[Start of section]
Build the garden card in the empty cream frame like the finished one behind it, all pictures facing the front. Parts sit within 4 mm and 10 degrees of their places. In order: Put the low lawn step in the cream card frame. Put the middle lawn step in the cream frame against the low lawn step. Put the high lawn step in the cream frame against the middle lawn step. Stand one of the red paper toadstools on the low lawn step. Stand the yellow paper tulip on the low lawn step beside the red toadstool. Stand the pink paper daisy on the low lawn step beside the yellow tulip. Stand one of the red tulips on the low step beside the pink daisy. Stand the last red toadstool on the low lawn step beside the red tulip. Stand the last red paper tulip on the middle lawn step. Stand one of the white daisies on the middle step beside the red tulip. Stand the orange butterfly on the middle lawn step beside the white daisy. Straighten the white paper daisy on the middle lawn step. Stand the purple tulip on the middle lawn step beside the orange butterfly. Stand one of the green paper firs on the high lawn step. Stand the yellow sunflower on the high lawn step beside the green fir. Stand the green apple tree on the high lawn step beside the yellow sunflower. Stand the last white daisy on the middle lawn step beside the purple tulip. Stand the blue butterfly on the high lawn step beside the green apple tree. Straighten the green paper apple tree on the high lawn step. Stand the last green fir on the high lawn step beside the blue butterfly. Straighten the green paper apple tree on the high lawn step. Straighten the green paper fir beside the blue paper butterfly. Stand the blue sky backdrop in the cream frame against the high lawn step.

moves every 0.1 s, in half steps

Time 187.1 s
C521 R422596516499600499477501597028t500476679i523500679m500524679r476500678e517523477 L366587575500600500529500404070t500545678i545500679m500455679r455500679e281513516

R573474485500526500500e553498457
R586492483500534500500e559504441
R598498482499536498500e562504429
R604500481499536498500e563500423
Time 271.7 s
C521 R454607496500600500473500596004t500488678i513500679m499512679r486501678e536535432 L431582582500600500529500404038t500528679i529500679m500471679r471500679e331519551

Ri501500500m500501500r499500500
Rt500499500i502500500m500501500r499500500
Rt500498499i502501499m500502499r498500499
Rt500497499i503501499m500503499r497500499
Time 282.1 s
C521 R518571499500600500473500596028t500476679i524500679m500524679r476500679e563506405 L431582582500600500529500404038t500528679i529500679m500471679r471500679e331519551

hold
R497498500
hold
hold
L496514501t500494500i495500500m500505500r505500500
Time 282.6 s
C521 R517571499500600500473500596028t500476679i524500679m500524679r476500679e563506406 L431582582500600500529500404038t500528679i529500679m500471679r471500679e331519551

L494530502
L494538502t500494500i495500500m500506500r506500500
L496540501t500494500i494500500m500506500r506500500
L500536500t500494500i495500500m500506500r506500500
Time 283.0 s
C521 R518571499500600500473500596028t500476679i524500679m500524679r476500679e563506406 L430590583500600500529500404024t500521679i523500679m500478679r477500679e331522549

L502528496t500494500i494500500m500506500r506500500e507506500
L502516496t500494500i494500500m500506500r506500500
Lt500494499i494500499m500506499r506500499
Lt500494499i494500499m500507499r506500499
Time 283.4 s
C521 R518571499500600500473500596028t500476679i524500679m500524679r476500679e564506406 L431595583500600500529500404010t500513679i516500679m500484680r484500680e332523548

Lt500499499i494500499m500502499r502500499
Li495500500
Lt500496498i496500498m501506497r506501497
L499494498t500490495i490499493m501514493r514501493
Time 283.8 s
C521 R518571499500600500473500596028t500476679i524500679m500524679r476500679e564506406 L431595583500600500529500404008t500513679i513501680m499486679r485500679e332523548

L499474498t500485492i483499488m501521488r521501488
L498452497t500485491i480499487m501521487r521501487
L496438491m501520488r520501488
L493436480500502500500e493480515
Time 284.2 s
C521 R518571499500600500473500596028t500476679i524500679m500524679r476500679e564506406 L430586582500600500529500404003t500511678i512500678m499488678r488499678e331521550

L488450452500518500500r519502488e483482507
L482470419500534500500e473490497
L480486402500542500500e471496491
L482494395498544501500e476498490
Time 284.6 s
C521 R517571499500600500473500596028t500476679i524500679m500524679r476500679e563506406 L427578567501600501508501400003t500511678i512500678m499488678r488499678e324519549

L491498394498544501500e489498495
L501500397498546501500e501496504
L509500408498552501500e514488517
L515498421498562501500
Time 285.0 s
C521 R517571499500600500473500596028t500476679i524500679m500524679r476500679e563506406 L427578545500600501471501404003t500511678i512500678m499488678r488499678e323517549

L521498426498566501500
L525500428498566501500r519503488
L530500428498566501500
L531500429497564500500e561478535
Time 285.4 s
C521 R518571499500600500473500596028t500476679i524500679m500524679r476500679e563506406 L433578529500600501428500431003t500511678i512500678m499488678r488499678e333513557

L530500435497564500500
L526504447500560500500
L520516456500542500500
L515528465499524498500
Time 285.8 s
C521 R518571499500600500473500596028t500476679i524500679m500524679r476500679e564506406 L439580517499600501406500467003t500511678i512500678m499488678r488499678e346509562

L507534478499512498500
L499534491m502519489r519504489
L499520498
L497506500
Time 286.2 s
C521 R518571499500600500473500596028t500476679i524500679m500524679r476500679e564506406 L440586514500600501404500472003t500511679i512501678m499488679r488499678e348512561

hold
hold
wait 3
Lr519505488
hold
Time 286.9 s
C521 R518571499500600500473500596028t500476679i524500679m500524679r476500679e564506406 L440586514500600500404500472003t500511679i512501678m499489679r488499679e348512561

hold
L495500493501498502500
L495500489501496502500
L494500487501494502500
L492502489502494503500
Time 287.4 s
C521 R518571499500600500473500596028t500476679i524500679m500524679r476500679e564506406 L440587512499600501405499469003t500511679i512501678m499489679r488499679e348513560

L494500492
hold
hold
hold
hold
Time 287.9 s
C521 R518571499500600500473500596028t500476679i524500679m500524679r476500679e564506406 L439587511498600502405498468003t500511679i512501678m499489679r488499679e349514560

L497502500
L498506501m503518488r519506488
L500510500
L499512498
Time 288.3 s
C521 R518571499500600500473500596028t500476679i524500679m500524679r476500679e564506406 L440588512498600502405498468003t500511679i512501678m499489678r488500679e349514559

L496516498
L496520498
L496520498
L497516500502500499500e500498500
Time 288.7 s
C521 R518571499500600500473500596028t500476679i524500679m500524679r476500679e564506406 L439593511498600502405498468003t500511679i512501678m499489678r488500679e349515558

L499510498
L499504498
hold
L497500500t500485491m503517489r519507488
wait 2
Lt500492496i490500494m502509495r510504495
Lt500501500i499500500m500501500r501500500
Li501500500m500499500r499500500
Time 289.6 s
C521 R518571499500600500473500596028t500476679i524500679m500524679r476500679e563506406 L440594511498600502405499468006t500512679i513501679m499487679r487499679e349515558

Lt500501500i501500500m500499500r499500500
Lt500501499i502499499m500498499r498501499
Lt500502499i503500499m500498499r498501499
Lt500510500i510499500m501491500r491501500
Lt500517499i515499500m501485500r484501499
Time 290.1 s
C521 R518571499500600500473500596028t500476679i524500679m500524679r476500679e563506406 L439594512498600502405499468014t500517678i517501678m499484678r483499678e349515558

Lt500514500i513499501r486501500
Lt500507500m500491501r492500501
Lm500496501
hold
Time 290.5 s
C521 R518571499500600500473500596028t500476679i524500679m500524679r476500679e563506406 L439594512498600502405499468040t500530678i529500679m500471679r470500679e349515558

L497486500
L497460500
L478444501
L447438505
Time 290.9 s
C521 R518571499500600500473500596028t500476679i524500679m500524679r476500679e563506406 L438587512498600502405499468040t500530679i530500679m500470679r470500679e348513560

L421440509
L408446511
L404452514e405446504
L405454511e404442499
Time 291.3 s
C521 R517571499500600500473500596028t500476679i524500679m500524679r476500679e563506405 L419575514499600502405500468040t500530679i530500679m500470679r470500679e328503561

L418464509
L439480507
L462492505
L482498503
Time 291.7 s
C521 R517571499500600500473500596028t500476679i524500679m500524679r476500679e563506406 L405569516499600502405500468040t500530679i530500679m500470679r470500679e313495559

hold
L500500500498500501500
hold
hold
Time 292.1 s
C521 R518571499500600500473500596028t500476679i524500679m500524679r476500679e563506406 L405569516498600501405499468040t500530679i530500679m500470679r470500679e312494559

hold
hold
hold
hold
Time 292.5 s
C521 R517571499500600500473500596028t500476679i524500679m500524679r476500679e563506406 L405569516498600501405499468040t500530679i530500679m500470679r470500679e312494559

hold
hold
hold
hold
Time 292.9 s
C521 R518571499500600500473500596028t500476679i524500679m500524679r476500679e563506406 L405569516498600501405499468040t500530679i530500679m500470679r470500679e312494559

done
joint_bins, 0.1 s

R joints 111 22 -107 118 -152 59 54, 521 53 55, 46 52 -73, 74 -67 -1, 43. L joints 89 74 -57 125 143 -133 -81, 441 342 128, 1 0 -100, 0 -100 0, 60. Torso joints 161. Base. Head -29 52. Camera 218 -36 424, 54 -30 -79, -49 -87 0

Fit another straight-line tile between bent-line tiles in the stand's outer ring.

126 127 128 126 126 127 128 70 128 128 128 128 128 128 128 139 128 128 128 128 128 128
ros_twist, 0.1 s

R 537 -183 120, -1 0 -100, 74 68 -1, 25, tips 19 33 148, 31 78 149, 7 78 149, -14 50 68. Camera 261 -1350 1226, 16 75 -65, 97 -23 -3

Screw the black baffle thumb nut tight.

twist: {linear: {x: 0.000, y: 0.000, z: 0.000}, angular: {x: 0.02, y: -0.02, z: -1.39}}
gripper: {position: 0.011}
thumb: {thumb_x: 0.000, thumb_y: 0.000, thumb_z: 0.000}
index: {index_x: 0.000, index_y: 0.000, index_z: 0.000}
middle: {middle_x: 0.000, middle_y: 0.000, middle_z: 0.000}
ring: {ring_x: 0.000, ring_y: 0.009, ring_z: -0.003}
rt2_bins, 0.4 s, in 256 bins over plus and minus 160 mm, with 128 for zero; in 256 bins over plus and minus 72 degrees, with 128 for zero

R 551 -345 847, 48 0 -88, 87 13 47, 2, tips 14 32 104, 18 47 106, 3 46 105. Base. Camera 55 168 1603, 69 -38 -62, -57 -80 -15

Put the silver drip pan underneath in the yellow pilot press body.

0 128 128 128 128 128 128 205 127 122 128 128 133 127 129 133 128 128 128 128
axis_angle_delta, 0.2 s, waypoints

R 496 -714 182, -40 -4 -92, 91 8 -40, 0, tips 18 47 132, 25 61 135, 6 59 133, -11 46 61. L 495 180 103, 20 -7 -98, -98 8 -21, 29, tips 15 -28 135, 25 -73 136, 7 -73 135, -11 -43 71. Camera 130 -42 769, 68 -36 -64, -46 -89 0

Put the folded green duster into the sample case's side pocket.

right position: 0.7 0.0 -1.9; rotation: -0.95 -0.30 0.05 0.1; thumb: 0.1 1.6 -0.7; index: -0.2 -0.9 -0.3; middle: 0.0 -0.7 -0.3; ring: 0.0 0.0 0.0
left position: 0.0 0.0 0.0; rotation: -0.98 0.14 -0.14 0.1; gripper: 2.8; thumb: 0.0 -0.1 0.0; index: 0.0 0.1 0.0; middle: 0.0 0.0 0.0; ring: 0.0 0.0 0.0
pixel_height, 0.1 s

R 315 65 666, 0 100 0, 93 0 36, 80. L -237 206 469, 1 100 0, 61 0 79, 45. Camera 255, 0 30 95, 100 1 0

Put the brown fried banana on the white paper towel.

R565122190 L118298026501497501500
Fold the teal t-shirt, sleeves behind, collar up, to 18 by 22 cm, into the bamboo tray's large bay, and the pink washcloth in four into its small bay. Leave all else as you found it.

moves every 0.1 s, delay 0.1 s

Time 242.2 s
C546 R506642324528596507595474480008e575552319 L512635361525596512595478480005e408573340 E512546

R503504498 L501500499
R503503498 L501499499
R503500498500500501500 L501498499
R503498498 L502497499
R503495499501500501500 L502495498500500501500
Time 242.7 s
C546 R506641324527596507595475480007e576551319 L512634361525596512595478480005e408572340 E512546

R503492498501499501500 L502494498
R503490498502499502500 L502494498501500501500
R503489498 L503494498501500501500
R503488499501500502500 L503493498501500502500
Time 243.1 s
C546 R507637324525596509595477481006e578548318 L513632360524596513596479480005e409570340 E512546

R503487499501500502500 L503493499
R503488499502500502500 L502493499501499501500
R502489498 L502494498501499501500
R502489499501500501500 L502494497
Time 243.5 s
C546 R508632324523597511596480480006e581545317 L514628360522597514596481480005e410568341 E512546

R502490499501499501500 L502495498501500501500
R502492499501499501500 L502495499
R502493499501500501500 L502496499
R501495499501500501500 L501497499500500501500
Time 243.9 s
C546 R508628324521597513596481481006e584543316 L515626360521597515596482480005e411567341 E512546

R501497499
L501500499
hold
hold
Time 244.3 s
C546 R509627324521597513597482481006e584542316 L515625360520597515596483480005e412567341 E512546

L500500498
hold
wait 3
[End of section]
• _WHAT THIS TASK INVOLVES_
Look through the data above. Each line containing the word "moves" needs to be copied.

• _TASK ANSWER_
moves every 0.1 s, in half steps
moves every 0.1 s, delay 0.1 s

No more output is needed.